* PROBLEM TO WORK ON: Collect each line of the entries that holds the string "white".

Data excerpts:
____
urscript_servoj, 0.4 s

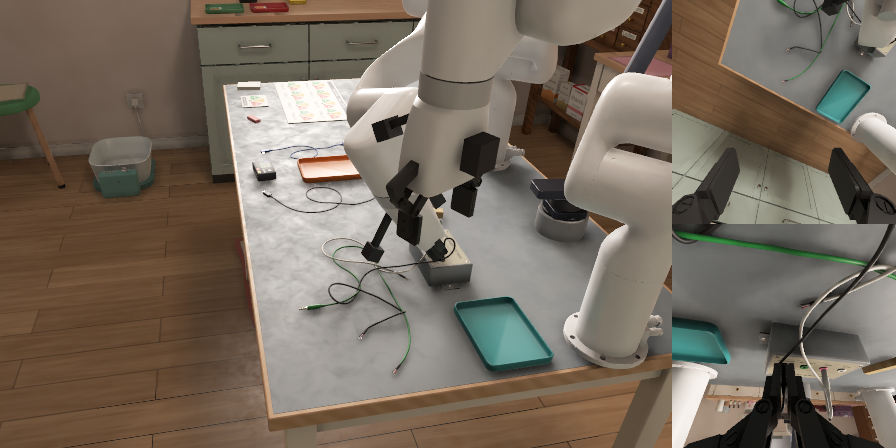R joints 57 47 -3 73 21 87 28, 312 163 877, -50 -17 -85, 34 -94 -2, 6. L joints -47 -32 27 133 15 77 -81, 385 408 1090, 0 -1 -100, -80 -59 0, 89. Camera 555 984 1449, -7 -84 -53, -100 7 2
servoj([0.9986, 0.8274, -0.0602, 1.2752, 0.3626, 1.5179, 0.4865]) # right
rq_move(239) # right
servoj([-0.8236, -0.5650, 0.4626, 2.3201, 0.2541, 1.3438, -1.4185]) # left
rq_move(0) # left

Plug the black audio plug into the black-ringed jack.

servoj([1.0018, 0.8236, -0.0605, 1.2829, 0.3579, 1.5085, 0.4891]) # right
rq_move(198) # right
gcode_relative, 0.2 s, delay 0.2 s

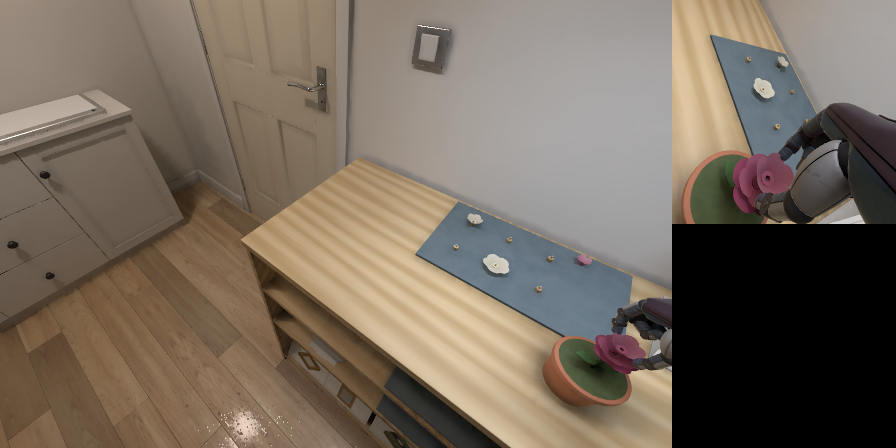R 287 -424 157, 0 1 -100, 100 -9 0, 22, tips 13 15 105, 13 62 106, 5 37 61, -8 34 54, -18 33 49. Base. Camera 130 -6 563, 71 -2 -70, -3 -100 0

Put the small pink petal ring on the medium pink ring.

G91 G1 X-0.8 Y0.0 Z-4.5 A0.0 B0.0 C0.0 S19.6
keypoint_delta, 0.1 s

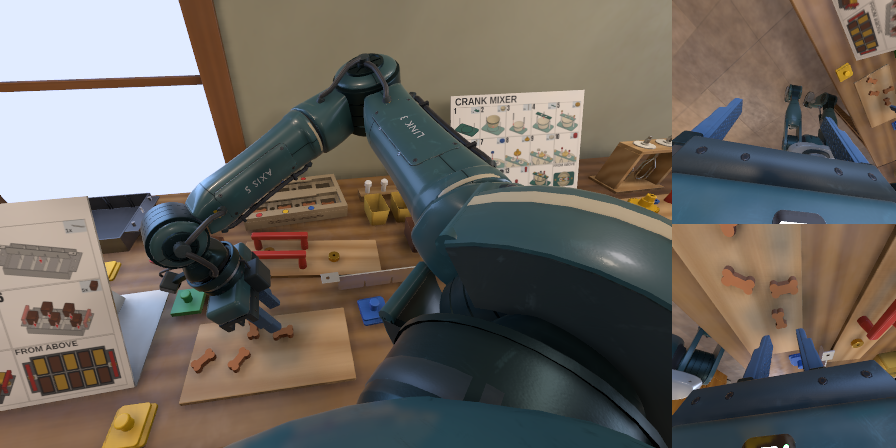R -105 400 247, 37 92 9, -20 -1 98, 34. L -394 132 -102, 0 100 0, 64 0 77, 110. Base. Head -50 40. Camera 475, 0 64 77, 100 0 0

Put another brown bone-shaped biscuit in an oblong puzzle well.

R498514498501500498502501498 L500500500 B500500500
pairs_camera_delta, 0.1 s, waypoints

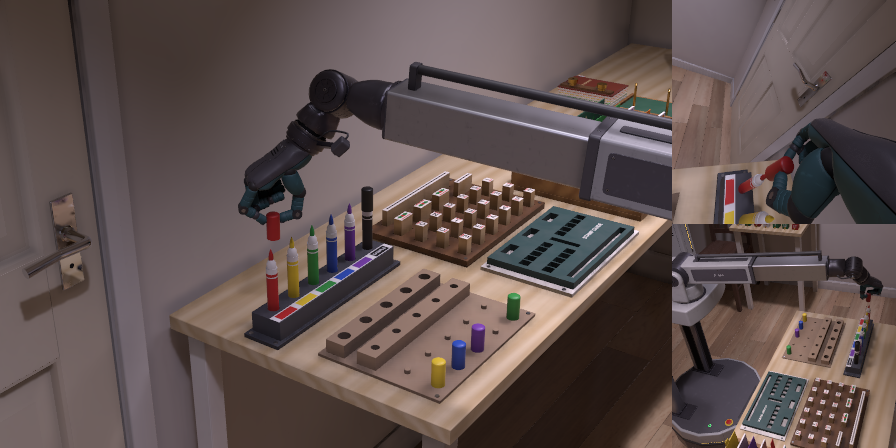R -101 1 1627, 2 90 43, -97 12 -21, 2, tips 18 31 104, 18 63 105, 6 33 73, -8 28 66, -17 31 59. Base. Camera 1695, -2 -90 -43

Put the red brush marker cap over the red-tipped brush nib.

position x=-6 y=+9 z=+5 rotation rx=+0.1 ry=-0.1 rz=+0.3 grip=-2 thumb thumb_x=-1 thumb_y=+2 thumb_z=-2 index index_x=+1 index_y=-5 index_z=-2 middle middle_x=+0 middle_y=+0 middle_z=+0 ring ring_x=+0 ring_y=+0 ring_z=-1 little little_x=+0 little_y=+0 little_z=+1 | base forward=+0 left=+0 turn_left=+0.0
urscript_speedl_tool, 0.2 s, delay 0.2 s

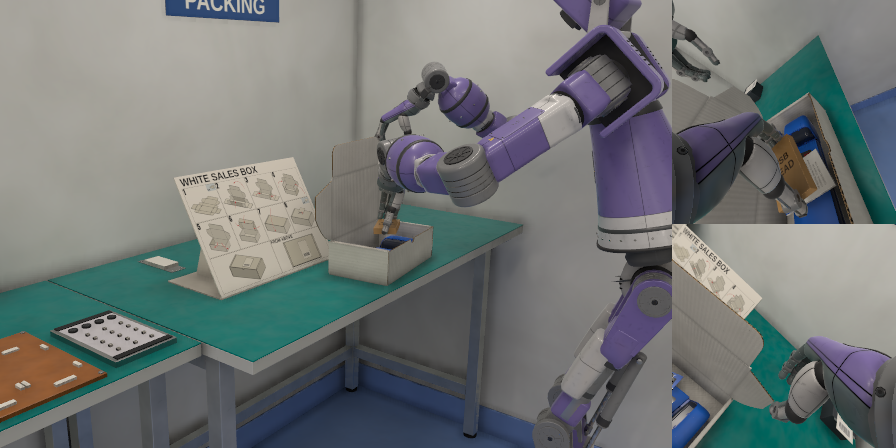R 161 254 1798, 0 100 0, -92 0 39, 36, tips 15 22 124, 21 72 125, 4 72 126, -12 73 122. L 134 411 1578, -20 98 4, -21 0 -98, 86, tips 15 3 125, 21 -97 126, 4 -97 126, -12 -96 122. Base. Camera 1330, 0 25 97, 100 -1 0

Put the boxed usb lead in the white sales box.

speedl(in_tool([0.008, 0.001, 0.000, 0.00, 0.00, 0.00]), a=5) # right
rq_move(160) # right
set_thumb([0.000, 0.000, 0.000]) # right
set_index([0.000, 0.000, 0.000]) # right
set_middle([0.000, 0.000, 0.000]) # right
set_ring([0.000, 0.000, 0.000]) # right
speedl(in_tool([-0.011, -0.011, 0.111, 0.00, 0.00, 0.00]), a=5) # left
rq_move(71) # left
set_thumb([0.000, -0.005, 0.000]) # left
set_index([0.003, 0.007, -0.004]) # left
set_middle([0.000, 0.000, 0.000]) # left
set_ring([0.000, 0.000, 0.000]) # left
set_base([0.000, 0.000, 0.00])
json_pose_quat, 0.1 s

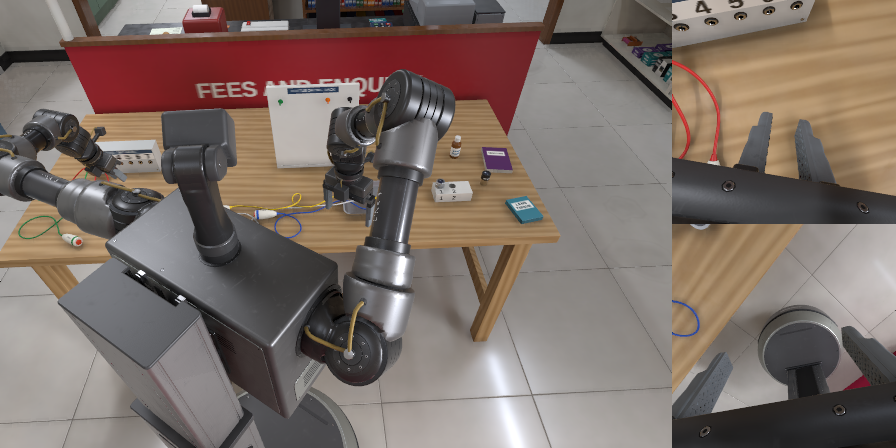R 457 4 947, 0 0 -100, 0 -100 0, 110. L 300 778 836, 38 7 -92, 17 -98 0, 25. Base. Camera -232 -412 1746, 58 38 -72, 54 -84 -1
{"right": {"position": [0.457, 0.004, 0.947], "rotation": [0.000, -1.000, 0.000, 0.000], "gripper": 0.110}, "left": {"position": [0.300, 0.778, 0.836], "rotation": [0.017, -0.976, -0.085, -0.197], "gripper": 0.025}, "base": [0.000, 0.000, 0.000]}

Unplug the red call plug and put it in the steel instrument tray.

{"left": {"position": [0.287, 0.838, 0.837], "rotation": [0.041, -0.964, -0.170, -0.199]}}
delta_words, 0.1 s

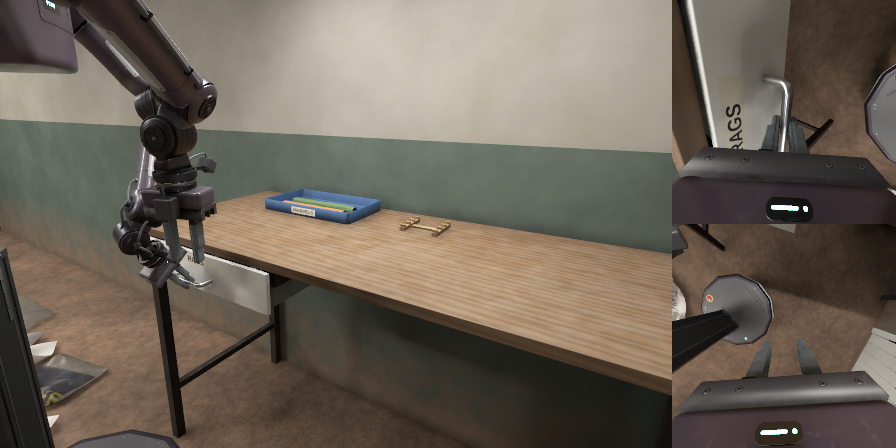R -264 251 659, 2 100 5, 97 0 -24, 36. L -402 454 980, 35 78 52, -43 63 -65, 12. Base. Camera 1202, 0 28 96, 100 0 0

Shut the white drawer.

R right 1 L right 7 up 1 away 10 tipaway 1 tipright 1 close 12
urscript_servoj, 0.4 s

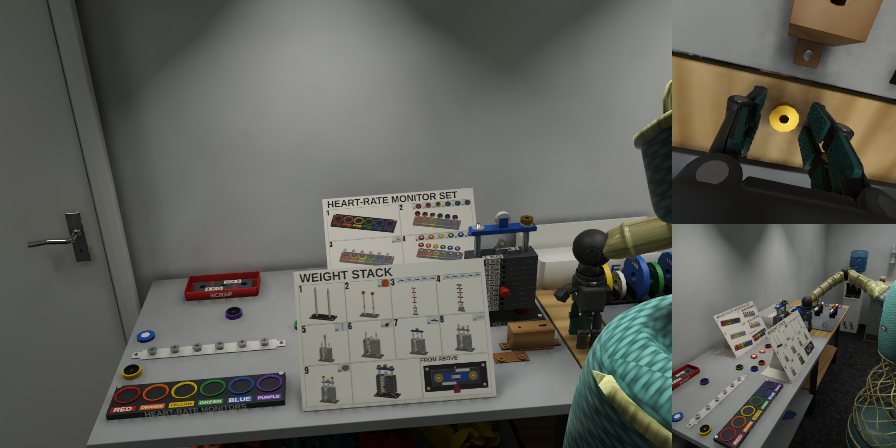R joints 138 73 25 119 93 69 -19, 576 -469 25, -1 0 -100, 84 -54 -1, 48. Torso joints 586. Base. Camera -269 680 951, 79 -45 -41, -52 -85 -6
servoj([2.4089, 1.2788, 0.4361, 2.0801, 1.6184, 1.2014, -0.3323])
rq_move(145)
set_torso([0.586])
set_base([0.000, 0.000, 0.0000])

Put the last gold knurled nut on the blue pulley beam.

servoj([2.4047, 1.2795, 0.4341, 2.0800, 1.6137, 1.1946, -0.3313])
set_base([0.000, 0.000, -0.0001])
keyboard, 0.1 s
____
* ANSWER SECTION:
Put the boxed usb lead in the white sales box.
Shut the white drawer.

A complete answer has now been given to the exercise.